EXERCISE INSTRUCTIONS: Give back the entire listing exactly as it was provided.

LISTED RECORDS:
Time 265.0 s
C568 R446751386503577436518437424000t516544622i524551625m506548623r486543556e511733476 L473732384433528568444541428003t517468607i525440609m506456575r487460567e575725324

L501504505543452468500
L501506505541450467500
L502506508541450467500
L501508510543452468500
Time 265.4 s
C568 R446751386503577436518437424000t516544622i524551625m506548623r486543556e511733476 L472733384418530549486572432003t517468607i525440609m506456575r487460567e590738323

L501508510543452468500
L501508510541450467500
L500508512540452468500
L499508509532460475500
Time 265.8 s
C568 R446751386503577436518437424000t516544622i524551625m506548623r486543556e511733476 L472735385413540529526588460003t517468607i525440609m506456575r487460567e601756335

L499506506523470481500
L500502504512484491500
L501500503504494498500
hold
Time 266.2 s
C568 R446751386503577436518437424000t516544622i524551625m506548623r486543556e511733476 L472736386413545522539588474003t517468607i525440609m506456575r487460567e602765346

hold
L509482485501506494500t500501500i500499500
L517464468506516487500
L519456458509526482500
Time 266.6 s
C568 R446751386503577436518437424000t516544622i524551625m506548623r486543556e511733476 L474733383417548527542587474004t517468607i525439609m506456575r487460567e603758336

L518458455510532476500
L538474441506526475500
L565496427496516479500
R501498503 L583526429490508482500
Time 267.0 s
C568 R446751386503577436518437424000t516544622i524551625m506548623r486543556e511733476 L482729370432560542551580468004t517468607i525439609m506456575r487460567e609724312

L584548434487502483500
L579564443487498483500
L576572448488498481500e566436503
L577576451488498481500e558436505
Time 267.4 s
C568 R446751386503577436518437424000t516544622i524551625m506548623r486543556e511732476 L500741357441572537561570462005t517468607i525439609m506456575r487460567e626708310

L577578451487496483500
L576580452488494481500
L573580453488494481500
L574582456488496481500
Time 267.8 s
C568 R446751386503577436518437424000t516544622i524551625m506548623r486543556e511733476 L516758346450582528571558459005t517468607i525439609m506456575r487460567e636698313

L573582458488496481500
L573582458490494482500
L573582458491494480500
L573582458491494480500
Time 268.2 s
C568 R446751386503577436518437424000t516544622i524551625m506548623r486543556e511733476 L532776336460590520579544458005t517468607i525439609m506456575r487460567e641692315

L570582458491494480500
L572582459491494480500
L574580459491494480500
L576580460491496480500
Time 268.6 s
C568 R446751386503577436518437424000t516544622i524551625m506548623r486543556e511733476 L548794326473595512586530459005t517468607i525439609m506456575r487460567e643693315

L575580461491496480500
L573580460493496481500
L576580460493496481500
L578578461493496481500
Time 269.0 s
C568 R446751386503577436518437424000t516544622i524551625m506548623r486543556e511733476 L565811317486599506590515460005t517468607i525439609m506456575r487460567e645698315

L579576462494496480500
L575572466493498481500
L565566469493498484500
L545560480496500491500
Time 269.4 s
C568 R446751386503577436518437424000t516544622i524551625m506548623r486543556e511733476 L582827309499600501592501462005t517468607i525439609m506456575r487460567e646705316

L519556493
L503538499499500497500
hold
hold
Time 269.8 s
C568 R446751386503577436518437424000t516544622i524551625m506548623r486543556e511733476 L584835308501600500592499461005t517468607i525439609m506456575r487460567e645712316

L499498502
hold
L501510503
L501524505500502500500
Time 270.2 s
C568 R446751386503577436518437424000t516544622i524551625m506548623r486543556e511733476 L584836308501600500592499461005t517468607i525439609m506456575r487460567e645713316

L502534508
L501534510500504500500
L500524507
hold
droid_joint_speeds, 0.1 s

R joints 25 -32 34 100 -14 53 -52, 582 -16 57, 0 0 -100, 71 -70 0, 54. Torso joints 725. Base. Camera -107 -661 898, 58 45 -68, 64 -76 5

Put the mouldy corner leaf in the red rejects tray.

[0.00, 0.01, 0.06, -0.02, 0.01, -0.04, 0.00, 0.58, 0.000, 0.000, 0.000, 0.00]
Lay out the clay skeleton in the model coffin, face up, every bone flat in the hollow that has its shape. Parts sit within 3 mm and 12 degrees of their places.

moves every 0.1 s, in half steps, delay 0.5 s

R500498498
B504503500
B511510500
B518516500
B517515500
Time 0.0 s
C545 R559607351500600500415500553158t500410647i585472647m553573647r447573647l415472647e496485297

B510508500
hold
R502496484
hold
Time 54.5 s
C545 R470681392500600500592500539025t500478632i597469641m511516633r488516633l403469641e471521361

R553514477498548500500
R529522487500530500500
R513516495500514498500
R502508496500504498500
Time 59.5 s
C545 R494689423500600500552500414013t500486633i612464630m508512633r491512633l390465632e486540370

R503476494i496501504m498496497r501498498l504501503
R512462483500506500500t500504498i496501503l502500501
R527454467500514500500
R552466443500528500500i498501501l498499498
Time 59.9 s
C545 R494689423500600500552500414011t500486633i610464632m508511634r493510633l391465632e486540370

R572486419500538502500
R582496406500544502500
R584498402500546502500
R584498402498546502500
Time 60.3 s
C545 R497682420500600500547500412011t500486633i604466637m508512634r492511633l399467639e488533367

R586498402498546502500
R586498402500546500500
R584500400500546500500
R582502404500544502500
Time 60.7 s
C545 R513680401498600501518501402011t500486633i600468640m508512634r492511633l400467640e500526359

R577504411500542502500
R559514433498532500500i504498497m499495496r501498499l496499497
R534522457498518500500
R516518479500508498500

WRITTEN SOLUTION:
Time 265.0 s
C568 R446751386503577436518437424000t516544622i524551625m506548623r486543556e511733476 L473732384433528568444541428003t517468607i525440609m506456575r487460567e575725324

L501504505543452468500
L501506505541450467500
L502506508541450467500
L501508510543452468500
Time 265.4 s
C568 R446751386503577436518437424000t516544622i524551625m506548623r486543556e511733476 L472733384418530549486572432003t517468607i525440609m506456575r487460567e590738323

L501508510543452468500
L501508510541450467500
L500508512540452468500
L499508509532460475500
Time 265.8 s
C568 R446751386503577436518437424000t516544622i524551625m506548623r486543556e511733476 L472735385413540529526588460003t517468607i525440609m506456575r487460567e601756335

L499506506523470481500
L500502504512484491500
L501500503504494498500
hold
Time 266.2 s
C568 R446751386503577436518437424000t516544622i524551625m506548623r486543556e511733476 L472736386413545522539588474003t517468607i525440609m506456575r487460567e602765346

hold
L509482485501506494500t500501500i500499500
L517464468506516487500
L519456458509526482500
Time 266.6 s
C568 R446751386503577436518437424000t516544622i524551625m506548623r486543556e511733476 L474733383417548527542587474004t517468607i525439609m506456575r487460567e603758336

L518458455510532476500
L538474441506526475500
L565496427496516479500
R501498503 L583526429490508482500
Time 267.0 s
C568 R446751386503577436518437424000t516544622i524551625m506548623r486543556e511733476 L482729370432560542551580468004t517468607i525439609m506456575r487460567e609724312

L584548434487502483500
L579564443487498483500
L576572448488498481500e566436503
L577576451488498481500e558436505
Time 267.4 s
C568 R446751386503577436518437424000t516544622i524551625m506548623r486543556e511732476 L500741357441572537561570462005t517468607i525439609m506456575r487460567e626708310

L577578451487496483500
L576580452488494481500
L573580453488494481500
L574582456488496481500
Time 267.8 s
C568 R446751386503577436518437424000t516544622i524551625m506548623r486543556e511733476 L516758346450582528571558459005t517468607i525439609m506456575r487460567e636698313

L573582458488496481500
L573582458490494482500
L573582458491494480500
L573582458491494480500
Time 268.2 s
C568 R446751386503577436518437424000t516544622i524551625m506548623r486543556e511733476 L532776336460590520579544458005t517468607i525439609m506456575r487460567e641692315

L570582458491494480500
L572582459491494480500
L574580459491494480500
L576580460491496480500
Time 268.6 s
C568 R446751386503577436518437424000t516544622i524551625m506548623r486543556e511733476 L548794326473595512586530459005t517468607i525439609m506456575r487460567e643693315

L575580461491496480500
L573580460493496481500
L576580460493496481500
L578578461493496481500
Time 269.0 s
C568 R446751386503577436518437424000t516544622i524551625m506548623r486543556e511733476 L565811317486599506590515460005t517468607i525439609m506456575r487460567e645698315

L579576462494496480500
L575572466493498481500
L565566469493498484500
L545560480496500491500
Time 269.4 s
C568 R446751386503577436518437424000t516544622i524551625m506548623r486543556e511733476 L582827309499600501592501462005t517468607i525439609m506456575r487460567e646705316

L519556493
L503538499499500497500
hold
hold
Time 269.8 s
C568 R446751386503577436518437424000t516544622i524551625m506548623r486543556e511733476 L584835308501600500592499461005t517468607i525439609m506456575r487460567e645712316

L499498502
hold
L501510503
L501524505500502500500
Time 270.2 s
C568 R446751386503577436518437424000t516544622i524551625m506548623r486543556e511733476 L584836308501600500592499461005t517468607i525439609m506456575r487460567e645713316

L502534508
L501534510500504500500
L500524507
hold
droid_joint_speeds, 0.1 s

R joints 25 -32 34 100 -14 53 -52, 582 -16 57, 0 0 -100, 71 -70 0, 54. Torso joints 725. Base. Camera -107 -661 898, 58 45 -68, 64 -76 5

Put the mouldy corner leaf in the red rejects tray.

[0.00, 0.01, 0.06, -0.02, 0.01, -0.04, 0.00, 0.58, 0.000, 0.000, 0.000, 0.00]
Lay out the clay skeleton in the model coffin, face up, every bone flat in the hollow that has its shape. Parts sit within 3 mm and 12 degrees of their places.

moves every 0.1 s, in half steps, delay 0.5 s

R500498498
B504503500
B511510500
B518516500
B517515500
Time 0.0 s
C545 R559607351500600500415500553158t500410647i585472647m553573647r447573647l415472647e496485297

B510508500
hold
R502496484
hold
Time 54.5 s
C545 R470681392500600500592500539025t500478632i597469641m511516633r488516633l403469641e471521361

R553514477498548500500
R529522487500530500500
R513516495500514498500
R502508496500504498500
Time 59.5 s
C545 R494689423500600500552500414013t500486633i612464630m508512633r491512633l390465632e486540370

R503476494i496501504m498496497r501498498l504501503
R512462483500506500500t500504498i496501503l502500501
R527454467500514500500
R552466443500528500500i498501501l498499498
Time 59.9 s
C545 R494689423500600500552500414011t500486633i610464632m508511634r493510633l391465632e486540370

R572486419500538502500
R582496406500544502500
R584498402500546502500
R584498402498546502500
Time 60.3 s
C545 R497682420500600500547500412011t500486633i604466637m508512634r492511633l399467639e488533367

R586498402498546502500
R586498402500546500500
R584500400500546500500
R582502404500544502500
Time 60.7 s
C545 R513680401498600501518501402011t500486633i600468640m508512634r492511633l400467640e500526359

R577504411500542502500
R559514433498532500500i504498497m499495496r501498499l496499497
R534522457498518500500
R516518479500508498500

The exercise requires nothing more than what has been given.